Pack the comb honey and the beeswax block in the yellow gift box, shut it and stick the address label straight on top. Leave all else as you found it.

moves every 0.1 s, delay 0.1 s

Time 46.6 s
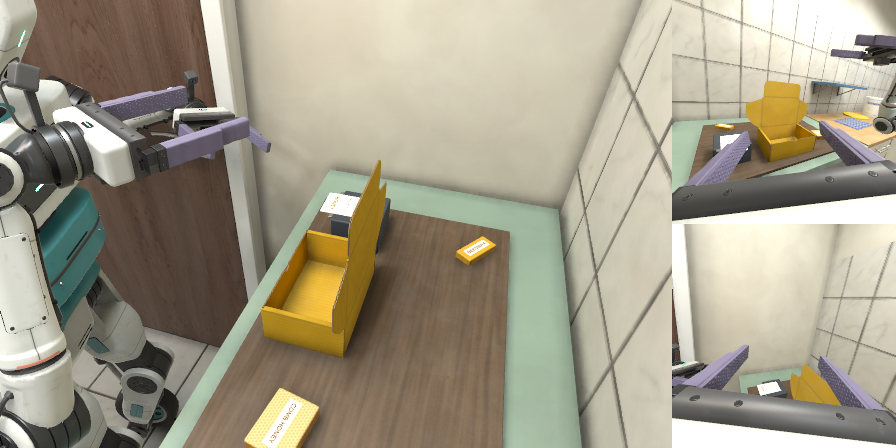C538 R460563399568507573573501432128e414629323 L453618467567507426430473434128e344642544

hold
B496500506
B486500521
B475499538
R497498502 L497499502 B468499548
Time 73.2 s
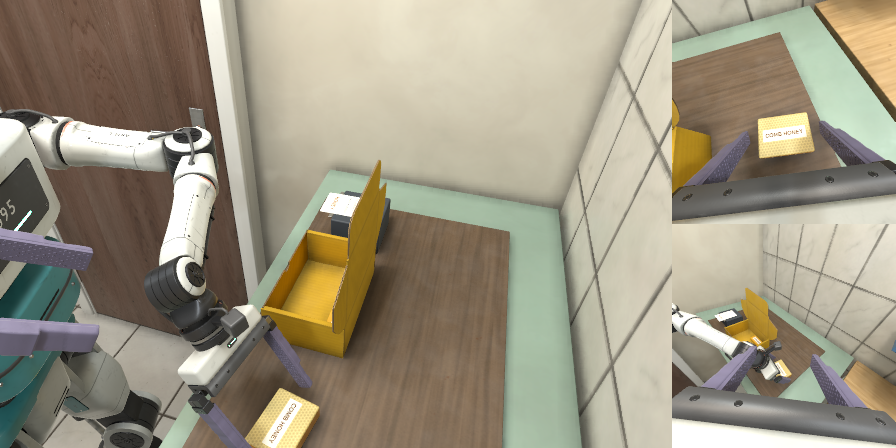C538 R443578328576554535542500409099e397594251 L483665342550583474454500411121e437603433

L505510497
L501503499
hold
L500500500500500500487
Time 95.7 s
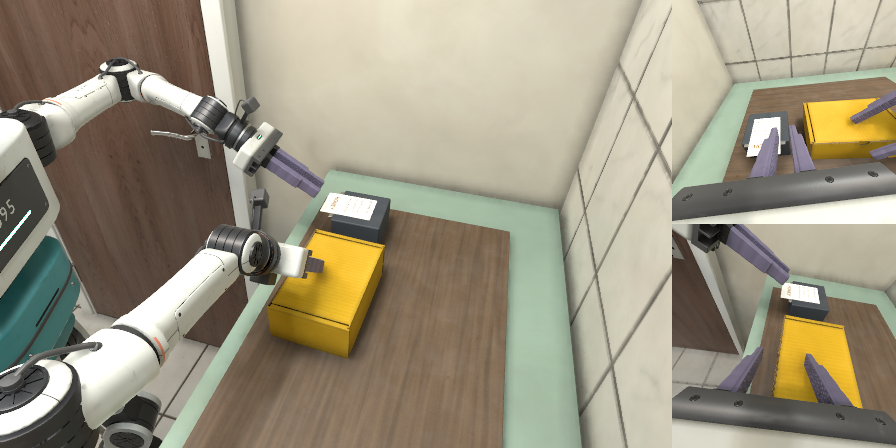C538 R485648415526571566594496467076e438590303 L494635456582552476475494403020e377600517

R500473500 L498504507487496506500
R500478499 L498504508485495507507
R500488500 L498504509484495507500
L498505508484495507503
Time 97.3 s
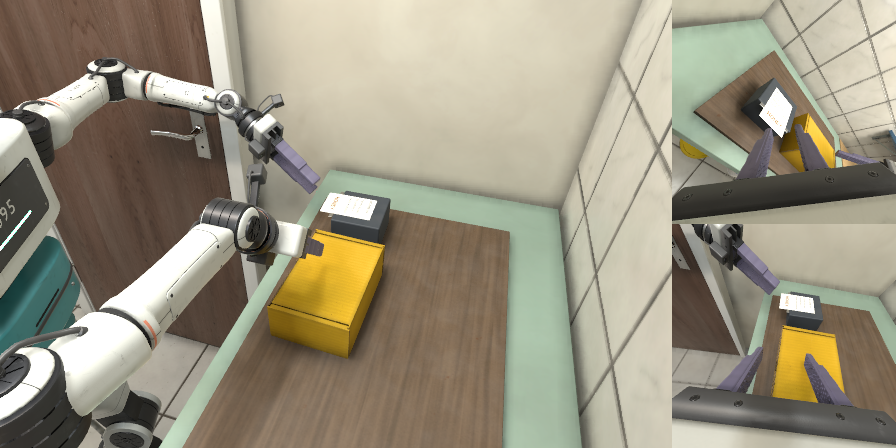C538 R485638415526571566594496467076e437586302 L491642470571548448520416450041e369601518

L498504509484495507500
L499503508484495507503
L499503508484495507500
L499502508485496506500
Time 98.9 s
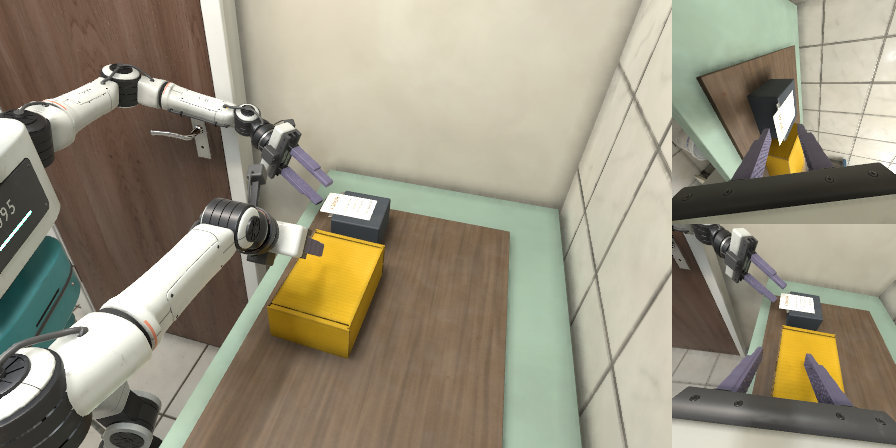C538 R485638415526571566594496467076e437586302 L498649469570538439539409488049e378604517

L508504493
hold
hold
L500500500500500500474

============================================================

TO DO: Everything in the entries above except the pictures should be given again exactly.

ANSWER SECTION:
Pack the comb honey and the beeswax block in the yellow gift box, shut it and stick the address label straight on top. Leave all else as you found it.

moves every 0.1 s, delay 0.1 s

Time 46.6 s
C538 R460563399568507573573501432128e414629323 L453618467567507426430473434128e344642544

hold
B496500506
B486500521
B475499538
R497498502 L497499502 B468499548
Time 73.2 s
C538 R443578328576554535542500409099e397594251 L483665342550583474454500411121e437603433

L505510497
L501503499
hold
L500500500500500500487
Time 95.7 s
C538 R485648415526571566594496467076e438590303 L494635456582552476475494403020e377600517

R500473500 L498504507487496506500
R500478499 L498504508485495507507
R500488500 L498504509484495507500
L498505508484495507503
Time 97.3 s
C538 R485638415526571566594496467076e437586302 L491642470571548448520416450041e369601518

L498504509484495507500
L499503508484495507503
L499503508484495507500
L499502508485496506500
Time 98.9 s
C538 R485638415526571566594496467076e437586302 L498649469570538439539409488049e378604517

L508504493
hold
hold
L500500500500500500474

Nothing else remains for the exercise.